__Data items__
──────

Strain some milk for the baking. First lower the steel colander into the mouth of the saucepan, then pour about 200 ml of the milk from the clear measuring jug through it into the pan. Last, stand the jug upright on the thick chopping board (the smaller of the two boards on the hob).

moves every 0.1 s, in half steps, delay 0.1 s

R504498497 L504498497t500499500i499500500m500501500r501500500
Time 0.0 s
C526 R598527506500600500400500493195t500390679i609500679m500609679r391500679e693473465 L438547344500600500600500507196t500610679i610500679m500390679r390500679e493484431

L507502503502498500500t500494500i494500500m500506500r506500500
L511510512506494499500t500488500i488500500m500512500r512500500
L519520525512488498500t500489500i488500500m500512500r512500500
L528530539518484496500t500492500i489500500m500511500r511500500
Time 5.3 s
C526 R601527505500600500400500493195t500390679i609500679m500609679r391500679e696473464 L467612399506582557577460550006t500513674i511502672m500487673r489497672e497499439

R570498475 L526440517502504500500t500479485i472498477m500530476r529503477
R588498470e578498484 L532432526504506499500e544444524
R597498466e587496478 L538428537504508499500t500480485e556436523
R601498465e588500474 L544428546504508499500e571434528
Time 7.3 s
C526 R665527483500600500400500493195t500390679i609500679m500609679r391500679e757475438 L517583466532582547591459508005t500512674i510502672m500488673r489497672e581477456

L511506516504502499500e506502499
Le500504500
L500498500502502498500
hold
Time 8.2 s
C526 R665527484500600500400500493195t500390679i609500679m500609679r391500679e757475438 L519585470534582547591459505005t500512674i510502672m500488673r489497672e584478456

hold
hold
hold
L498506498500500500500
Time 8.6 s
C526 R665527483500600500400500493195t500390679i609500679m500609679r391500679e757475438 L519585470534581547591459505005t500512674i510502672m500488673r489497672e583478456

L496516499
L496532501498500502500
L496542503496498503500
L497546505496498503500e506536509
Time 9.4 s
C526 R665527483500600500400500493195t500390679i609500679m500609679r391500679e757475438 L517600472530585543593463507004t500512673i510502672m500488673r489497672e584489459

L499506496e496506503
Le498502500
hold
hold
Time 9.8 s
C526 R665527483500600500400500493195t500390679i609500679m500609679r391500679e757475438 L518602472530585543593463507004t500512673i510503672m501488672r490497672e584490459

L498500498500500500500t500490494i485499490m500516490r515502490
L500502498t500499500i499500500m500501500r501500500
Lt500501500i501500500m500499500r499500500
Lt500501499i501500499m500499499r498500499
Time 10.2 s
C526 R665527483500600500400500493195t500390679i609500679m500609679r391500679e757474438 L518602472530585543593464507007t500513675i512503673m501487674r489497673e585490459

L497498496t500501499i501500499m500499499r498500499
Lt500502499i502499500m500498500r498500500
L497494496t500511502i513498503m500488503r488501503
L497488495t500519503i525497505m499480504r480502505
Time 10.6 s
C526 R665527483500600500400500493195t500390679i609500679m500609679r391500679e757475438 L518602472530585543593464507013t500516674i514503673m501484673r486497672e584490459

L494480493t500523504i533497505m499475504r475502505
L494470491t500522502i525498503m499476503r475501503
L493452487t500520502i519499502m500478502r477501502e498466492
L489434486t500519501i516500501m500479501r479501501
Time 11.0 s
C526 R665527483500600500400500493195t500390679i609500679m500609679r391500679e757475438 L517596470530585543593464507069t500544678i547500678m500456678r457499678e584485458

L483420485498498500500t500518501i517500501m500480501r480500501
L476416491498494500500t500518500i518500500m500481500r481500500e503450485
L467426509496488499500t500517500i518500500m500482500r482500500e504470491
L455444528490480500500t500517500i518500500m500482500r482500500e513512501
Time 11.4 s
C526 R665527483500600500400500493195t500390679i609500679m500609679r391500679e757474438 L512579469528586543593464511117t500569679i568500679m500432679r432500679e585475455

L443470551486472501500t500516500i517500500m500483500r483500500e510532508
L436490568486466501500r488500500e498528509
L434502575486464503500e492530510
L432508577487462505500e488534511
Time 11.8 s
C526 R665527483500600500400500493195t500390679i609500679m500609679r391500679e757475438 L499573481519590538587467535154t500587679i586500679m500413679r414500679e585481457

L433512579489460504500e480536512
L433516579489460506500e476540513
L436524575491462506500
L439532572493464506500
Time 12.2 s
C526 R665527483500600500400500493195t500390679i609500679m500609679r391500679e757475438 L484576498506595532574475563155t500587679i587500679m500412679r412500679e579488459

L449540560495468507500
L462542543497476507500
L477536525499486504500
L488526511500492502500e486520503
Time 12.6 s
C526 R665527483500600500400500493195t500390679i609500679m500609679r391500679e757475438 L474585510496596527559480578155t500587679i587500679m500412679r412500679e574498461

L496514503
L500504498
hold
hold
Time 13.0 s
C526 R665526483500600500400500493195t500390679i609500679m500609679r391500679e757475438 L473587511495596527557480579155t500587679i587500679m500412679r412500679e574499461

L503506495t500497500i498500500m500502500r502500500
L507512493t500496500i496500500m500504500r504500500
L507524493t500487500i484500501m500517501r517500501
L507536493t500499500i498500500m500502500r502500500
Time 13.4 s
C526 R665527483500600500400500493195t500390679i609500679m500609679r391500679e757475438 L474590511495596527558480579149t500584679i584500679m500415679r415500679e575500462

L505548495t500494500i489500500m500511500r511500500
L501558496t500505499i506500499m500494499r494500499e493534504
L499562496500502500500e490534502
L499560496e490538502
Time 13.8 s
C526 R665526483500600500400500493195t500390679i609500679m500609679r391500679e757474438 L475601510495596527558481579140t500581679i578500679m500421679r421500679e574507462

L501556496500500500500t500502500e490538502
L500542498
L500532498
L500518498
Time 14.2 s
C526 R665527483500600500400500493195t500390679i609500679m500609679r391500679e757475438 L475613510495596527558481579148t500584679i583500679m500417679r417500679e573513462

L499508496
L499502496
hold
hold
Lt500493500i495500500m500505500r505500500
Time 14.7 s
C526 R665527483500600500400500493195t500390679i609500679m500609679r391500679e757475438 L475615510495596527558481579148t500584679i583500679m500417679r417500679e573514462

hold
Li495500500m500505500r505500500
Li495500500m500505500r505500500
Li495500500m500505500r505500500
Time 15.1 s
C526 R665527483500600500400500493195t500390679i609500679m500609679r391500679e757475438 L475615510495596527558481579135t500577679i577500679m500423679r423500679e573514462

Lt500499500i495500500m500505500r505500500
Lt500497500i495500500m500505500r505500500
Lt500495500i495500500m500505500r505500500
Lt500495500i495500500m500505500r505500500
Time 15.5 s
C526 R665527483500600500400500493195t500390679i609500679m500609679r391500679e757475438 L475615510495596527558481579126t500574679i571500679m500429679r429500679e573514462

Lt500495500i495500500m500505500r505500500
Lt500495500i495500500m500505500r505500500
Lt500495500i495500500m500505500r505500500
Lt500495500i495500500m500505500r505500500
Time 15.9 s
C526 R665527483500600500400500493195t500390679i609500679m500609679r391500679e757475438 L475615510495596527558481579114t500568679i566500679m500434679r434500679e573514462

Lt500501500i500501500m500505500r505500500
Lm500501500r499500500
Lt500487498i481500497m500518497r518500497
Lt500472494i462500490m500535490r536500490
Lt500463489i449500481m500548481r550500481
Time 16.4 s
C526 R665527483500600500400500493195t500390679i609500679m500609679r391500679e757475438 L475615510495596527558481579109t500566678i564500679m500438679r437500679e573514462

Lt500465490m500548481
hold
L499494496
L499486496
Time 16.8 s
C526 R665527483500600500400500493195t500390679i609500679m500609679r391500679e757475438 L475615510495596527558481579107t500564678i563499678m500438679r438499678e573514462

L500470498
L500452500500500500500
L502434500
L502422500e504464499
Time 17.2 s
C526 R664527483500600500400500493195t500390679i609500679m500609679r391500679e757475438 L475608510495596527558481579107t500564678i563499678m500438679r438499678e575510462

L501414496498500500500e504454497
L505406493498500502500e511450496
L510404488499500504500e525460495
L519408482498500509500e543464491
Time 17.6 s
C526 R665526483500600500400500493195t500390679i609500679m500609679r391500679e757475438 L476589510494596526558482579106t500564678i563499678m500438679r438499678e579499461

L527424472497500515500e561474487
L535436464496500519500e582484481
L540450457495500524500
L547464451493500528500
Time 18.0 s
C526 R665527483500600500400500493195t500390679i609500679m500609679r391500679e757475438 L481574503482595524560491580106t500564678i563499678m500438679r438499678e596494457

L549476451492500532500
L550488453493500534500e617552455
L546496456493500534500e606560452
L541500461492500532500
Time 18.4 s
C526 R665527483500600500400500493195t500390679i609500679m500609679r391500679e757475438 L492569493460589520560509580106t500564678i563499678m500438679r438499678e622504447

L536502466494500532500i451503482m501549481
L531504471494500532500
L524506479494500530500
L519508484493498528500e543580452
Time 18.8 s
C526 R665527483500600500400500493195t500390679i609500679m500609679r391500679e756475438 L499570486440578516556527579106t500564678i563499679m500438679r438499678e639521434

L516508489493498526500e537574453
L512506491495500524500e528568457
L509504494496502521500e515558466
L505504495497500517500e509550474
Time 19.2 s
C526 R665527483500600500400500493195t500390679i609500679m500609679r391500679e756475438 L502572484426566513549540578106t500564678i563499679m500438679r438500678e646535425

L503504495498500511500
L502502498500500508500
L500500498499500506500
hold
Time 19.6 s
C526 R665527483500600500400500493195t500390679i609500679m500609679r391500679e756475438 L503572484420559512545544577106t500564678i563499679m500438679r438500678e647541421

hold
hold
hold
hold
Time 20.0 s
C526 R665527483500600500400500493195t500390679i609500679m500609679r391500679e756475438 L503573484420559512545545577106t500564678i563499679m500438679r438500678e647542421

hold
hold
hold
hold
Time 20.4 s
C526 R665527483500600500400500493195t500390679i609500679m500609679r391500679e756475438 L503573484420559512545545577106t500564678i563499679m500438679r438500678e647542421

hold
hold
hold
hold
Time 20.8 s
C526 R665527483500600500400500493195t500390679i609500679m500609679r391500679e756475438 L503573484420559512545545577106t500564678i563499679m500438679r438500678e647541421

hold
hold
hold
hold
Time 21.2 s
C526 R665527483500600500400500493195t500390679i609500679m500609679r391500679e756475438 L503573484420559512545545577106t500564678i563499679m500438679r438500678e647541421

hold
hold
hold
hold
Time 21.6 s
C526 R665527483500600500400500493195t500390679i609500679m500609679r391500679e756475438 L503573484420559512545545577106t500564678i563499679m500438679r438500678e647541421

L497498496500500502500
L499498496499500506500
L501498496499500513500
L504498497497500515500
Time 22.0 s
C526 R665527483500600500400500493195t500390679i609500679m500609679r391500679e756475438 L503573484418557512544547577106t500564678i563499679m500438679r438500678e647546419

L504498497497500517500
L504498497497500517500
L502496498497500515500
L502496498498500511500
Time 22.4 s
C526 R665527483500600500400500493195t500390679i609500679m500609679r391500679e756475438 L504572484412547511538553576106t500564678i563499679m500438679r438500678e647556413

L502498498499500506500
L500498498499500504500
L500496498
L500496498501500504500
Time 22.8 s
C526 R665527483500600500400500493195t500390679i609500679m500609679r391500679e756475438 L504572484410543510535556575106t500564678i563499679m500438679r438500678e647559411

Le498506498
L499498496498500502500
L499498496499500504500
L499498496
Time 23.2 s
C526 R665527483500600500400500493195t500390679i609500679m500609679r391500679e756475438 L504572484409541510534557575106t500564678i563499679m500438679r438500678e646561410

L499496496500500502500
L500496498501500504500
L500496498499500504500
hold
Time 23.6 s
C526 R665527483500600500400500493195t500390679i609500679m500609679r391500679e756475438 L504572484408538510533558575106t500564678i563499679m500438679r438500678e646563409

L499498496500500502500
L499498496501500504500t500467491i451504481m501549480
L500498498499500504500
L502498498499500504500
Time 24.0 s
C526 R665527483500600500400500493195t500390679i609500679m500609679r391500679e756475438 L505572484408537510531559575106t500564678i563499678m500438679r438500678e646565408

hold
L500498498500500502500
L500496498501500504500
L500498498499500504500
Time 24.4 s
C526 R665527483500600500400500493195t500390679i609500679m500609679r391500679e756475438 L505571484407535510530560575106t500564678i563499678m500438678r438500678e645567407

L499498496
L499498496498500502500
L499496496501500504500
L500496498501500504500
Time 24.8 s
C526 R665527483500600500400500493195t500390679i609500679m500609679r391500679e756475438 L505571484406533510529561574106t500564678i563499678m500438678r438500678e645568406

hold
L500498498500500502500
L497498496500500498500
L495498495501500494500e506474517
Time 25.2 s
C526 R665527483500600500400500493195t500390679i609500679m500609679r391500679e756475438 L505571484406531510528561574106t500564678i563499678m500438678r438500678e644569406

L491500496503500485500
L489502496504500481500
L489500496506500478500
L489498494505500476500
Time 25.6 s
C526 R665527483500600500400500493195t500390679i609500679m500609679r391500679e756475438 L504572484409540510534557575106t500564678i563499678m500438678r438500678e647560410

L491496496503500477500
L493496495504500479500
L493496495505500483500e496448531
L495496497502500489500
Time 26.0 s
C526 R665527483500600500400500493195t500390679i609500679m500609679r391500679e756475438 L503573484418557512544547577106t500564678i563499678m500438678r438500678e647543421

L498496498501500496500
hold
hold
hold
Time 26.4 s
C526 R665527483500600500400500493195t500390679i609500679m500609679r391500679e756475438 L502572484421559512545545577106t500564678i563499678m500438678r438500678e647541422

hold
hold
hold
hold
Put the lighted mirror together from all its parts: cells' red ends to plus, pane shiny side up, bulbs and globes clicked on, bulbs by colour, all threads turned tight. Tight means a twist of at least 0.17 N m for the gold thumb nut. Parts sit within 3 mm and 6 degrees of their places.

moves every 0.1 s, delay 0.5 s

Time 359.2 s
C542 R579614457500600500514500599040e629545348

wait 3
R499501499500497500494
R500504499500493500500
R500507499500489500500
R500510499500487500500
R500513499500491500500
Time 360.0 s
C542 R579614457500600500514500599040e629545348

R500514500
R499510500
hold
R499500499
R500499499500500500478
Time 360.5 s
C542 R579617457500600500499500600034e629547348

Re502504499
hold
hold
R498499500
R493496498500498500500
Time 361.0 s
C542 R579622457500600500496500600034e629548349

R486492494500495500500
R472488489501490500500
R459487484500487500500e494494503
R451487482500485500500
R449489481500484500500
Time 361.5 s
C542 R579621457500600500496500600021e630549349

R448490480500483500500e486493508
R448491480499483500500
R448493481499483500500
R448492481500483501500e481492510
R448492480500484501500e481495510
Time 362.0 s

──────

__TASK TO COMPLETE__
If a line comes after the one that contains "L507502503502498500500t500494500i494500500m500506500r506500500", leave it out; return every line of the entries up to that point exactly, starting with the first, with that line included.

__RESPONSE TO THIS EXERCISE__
Strain some milk for the baking. First lower the steel colander into the mouth of the saucepan, then pour about 200 ml of the milk from the clear measuring jug through it into the pan. Last, stand the jug upright on the thick chopping board (the smaller of the two boards on the hob).

moves every 0.1 s, in half steps, delay 0.1 s

R504498497 L504498497t500499500i499500500m500501500r501500500
Time 0.0 s
C526 R598527506500600500400500493195t500390679i609500679m500609679r391500679e693473465 L438547344500600500600500507196t500610679i610500679m500390679r390500679e493484431

L507502503502498500500t500494500i494500500m500506500r506500500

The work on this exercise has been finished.